沈弘沉吟了一下,说道:“我之所以关注北宋末年,只是因为我已经现了怎么回到那个时空的技巧,利用那个时代的政治经济资源,我可以更好的与当地土著交易,不断地汲取黄金、古董以及现代渐渐稀有的资源,而不是每一次都要白手起家,每一次都要经历不同的风险!”
双手按在床上,卫巧澜嫣然道:“说得也是呢!对了,你现在感到好一些了吗,还有没有感到哪里不舒服?”
说着,卫巧澜伸出腕白肌红的手掌,轻轻地放在沈弘的额头上,另一只手又放在自己的额头上,感受着彼此的温差。
沈弘抬起头,不经意地看到嫂子倾身时领口下那白玉般的丰腻,他尴尬地别过脸,脸色十分不自然地说道:“好多了!”
卫巧澜注意到沈弘不自然的表情,只是她不知道刚刚亲昵的举动有一刹那的春光乍泄,她展颜笑道:“那就好!接下来你打算怎么做?要不要去小商品批市场进货,还是怎么样?”

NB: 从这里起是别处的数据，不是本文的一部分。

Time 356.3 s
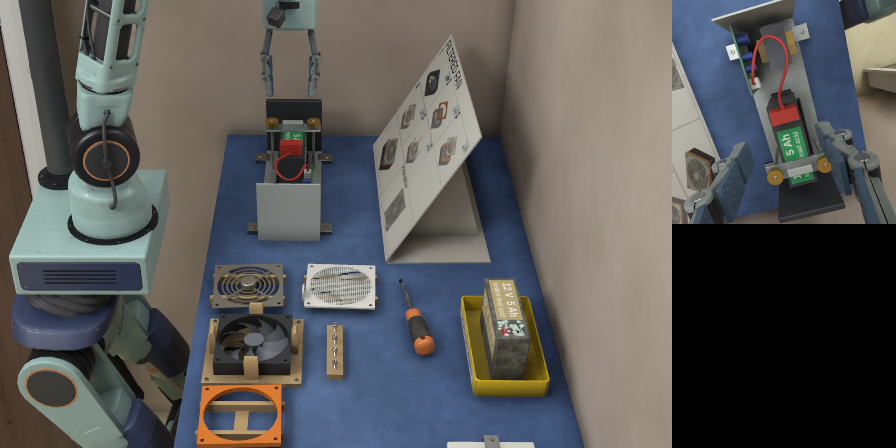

对于进货计划,沈弘也是深思熟虑地,他沉吟道:“我想请嫂子帮我挑一些样式精美,最好没有厂家商标又不会暴露现代气质的精美古典工艺品或瓷器,每种样品都可以购买一至两个,这些可以去网上选购,不用考虑价格,但质量一定要好,快递过来的时候一定要商家打上木条,免得穿梭时空的时候震碎了这些易碎品!至于我,直接去批市场进货好了!”